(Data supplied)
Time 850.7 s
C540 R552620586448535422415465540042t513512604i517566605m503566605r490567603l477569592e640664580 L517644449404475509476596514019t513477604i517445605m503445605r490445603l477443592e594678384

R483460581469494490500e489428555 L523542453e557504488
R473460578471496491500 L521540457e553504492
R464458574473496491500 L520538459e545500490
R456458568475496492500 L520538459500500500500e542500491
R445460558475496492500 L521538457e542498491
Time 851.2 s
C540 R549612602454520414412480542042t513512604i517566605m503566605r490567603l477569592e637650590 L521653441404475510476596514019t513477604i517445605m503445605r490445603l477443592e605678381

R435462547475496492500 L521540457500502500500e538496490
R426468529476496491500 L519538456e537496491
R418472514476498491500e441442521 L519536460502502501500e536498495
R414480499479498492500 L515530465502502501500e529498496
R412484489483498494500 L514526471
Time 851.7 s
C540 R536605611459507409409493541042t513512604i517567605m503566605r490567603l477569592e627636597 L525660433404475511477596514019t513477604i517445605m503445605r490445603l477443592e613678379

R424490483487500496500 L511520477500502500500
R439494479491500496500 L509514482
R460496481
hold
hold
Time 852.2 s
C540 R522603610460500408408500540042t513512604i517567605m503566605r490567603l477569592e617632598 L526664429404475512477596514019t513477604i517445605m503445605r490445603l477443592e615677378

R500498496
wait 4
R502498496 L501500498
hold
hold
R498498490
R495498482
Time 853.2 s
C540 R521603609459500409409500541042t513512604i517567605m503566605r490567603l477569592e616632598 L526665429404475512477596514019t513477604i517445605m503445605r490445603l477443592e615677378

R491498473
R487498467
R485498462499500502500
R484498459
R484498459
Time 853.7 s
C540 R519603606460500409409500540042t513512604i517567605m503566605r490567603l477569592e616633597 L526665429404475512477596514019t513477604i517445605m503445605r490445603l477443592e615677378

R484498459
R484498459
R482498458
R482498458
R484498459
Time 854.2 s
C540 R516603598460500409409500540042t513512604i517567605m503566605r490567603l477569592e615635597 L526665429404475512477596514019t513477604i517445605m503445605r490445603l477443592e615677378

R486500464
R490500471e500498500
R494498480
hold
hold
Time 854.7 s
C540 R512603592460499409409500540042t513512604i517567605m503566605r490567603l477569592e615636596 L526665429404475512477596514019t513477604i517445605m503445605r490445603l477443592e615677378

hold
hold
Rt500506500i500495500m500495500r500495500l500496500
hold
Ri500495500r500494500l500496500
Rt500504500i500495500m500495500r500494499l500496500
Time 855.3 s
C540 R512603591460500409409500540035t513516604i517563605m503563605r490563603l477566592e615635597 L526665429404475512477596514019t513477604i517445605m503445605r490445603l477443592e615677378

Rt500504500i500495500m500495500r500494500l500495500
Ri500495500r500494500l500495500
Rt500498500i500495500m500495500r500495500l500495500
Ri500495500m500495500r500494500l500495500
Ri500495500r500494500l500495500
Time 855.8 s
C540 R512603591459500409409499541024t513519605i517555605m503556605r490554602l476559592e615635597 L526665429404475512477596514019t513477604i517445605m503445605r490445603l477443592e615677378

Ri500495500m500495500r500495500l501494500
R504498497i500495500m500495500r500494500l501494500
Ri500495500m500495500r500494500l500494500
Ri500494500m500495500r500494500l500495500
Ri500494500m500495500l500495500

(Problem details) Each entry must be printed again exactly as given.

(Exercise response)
Time 850.7 s
C540 R552620586448535422415465540042t513512604i517566605m503566605r490567603l477569592e640664580 L517644449404475509476596514019t513477604i517445605m503445605r490445603l477443592e594678384

R483460581469494490500e489428555 L523542453e557504488
R473460578471496491500 L521540457e553504492
R464458574473496491500 L520538459e545500490
R456458568475496492500 L520538459500500500500e542500491
R445460558475496492500 L521538457e542498491
Time 851.2 s
C540 R549612602454520414412480542042t513512604i517566605m503566605r490567603l477569592e637650590 L521653441404475510476596514019t513477604i517445605m503445605r490445603l477443592e605678381

R435462547475496492500 L521540457500502500500e538496490
R426468529476496491500 L519538456e537496491
R418472514476498491500e441442521 L519536460502502501500e536498495
R414480499479498492500 L515530465502502501500e529498496
R412484489483498494500 L514526471
Time 851.7 s
C540 R536605611459507409409493541042t513512604i517567605m503566605r490567603l477569592e627636597 L525660433404475511477596514019t513477604i517445605m503445605r490445603l477443592e613678379

R424490483487500496500 L511520477500502500500
R439494479491500496500 L509514482
R460496481
hold
hold
Time 852.2 s
C540 R522603610460500408408500540042t513512604i517567605m503566605r490567603l477569592e617632598 L526664429404475512477596514019t513477604i517445605m503445605r490445603l477443592e615677378

R500498496
wait 4
R502498496 L501500498
hold
hold
R498498490
R495498482
Time 853.2 s
C540 R521603609459500409409500541042t513512604i517567605m503566605r490567603l477569592e616632598 L526665429404475512477596514019t513477604i517445605m503445605r490445603l477443592e615677378

R491498473
R487498467
R485498462499500502500
R484498459
R484498459
Time 853.7 s
C540 R519603606460500409409500540042t513512604i517567605m503566605r490567603l477569592e616633597 L526665429404475512477596514019t513477604i517445605m503445605r490445603l477443592e615677378

R484498459
R484498459
R482498458
R482498458
R484498459
Time 854.2 s
C540 R516603598460500409409500540042t513512604i517567605m503566605r490567603l477569592e615635597 L526665429404475512477596514019t513477604i517445605m503445605r490445603l477443592e615677378

R486500464
R490500471e500498500
R494498480
hold
hold
Time 854.7 s
C540 R512603592460499409409500540042t513512604i517567605m503566605r490567603l477569592e615636596 L526665429404475512477596514019t513477604i517445605m503445605r490445603l477443592e615677378

hold
hold
Rt500506500i500495500m500495500r500495500l500496500
hold
Ri500495500r500494500l500496500
Rt500504500i500495500m500495500r500494499l500496500
Time 855.3 s
C540 R512603591460500409409500540035t513516604i517563605m503563605r490563603l477566592e615635597 L526665429404475512477596514019t513477604i517445605m503445605r490445603l477443592e615677378

Rt500504500i500495500m500495500r500494500l500495500
Ri500495500r500494500l500495500
Rt500498500i500495500m500495500r500495500l500495500
Ri500495500m500495500r500494500l500495500
Ri500495500r500494500l500495500
Time 855.8 s
C540 R512603591459500409409499541024t513519605i517555605m503556605r490554602l476559592e615635597 L526665429404475512477596514019t513477604i517445605m503445605r490445603l477443592e615677378

Ri500495500m500495500r500495500l501494500
R504498497i500495500m500495500r500494500l501494500
Ri500495500m500495500r500494500l500494500
Ri500494500m500495500r500494500l500495500
Ri500494500m500495500l500495500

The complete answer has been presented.